My first lace knitting

I finally finished knitting and blocking my first lace project, which was homework for one of the workshops I took at the MSKR last weekend. The first pic is not a picture of a lace trampoline, but shows the technique we learned how to block lace using PVC, rubber bands, paper clips and a nylon thread going through the points.


And then here's the doily off the frame after blocking.


The yarn is from School Products and is the Provence Lace Merino in one of the blues. They weren't really labeled in the store when I bought it so I'm not sure, but it's a light blue. The yarn itself feels a little rough until it gets wet. Now it's nice and soft.

This was a good starter piece, it was fun watching the design emerge as it came off the needles. I do wish I had thought of adding a life line occasionally to make ripping out the mistakes much faster. Oh, the lessons we learn...


Bill's picture

looks like lacing that evenly would be almost as tricky as knitting it!
...but that lacing method is the way fabric is stretched for couture embroidery...(minus the paperclips)...LOL

Tallguy's picture

Actually, the lacing up is very easy to do. And because of the way you lace it up, it AUTOMATICALLY adjusts itself to come out perfectly even. It's really a miracle!! You know, most of the best methods are also the simplest as well. We like it better when it is complicated and hard... but after a certain age, you go for simple and efficient.

I used this lacing method for tying on my weaving to the apron. Simplicity itself, and always gives you perfectly even tension across the warp. Try it. I prefer a stress-free life.

Aaronknits's picture

Yay, it's finished! It looks great! Excellent job blocking!

chipsir's picture

Good job all around, are you hooked on lace now?

QueerJoe's picture

Wow...I didn't get to see yours at the retreat...did you do that while there? It's very nice, and I am still amazed at how easy Matthew has shown us lace blocking can be.

mrossnyc's picture

In most of the pics of me from MSKR, this is the thing I was working on. It's also the piece I spent the first night frogging all the work I did that afternoon. While I obviously didn't have it done in time for the class, the technique is easy enough to remember what I did to help Matthew block his big project.

Joe-in Wyoming's picture

Traditional Shetland blocking for lace shawls is very similar but omits the rubber bands and hooks. I've used it for my work but can see how using the tensioners and hooks would really speed up the process. Although, as Tallguy points out, lacing the points onto your frame doesn't really take that long. -- Books, knitting, cats, fountain pens...Life is Good.

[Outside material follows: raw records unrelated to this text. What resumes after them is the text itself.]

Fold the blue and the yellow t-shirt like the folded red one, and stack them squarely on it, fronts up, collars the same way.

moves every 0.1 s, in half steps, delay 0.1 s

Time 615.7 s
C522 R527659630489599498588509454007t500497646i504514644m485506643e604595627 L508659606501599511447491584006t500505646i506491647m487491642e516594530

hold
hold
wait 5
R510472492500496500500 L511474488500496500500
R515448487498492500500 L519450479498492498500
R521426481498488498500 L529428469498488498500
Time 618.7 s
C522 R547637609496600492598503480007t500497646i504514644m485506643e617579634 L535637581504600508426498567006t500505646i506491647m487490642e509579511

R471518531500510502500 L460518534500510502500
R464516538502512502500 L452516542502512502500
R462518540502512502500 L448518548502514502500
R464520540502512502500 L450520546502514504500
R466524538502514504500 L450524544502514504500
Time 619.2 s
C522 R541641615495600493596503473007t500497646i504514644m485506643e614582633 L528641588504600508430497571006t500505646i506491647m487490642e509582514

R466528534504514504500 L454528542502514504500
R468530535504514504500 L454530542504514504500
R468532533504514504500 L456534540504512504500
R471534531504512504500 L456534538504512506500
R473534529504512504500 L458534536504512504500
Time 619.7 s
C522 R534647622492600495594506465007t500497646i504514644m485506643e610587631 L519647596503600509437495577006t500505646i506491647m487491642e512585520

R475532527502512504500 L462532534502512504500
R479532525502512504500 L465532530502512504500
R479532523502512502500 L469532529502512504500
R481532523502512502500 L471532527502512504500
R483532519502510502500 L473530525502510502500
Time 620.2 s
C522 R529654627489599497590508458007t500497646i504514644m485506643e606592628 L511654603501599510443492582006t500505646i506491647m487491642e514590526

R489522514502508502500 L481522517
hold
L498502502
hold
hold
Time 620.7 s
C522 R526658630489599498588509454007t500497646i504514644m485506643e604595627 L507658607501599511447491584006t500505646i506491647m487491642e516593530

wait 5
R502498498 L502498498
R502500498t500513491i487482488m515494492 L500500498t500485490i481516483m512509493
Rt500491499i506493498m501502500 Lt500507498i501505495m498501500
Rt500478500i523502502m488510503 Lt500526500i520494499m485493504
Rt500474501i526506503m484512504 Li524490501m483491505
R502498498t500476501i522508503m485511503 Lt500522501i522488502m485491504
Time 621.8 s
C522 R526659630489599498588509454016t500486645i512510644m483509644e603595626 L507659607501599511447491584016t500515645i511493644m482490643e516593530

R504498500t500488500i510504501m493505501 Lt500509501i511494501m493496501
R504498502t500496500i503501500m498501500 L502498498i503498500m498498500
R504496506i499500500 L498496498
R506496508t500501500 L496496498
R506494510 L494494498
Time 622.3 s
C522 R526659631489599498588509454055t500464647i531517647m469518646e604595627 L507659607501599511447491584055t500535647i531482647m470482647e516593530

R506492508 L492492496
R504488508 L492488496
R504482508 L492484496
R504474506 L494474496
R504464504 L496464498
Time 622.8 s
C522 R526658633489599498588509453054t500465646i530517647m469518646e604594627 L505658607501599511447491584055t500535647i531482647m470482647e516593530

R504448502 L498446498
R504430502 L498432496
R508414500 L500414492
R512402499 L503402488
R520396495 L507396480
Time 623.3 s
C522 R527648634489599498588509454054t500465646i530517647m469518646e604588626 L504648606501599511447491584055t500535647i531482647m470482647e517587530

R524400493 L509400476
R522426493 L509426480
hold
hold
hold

Books, knitting, cats, fountain pens...Life is Good.

TomH's picture

Looks great!

Kerry's picture

Very nice, I like it. Are you really using paper clips unbent or where do you get those hooks?

mrossnyc's picture

They are plastic-coated paper clips from Office Depot. Just bend them open carefully.

Kenny's picture

That's so awesome, your lace and Matthew's blocking method. Do you know how long is each PVC piece?

mrossnyc's picture

Thanks Kenny!

Each side is 3 feet long with a 90 degree join on each corner.

For his piece, he also had a cross-shaped join to provide support for the 6 foot square frame with the cross braces.

TheKnittingMill's picture

Just BEAUTIFUL Michael! I can't believe this is your first bit of lace! That's truly astonishing to me. Really lovely!

MMario's picture

I kept meaning to say something to you at the retreat; it looked good even incomplete, and it blocked out beautifully!

MMario - I'm not divorced from reality - we're having a trial separation

mrossnyc's picture

Thanks Mario, I am quite pleased with how it all came out.

RickeScott's picture

Very lovely and I'll have to try blocking that way. Very clever!

WillyG's picture

This was the technique I most regretted missing that year... thanks for passing on the info in such a helpful way! I'm hoping to make it work for a blanket that's too large to block on a bed or any floor space we have. (And the lawn is not an option these days, especially with the dear neighbor children and animals mucking about.)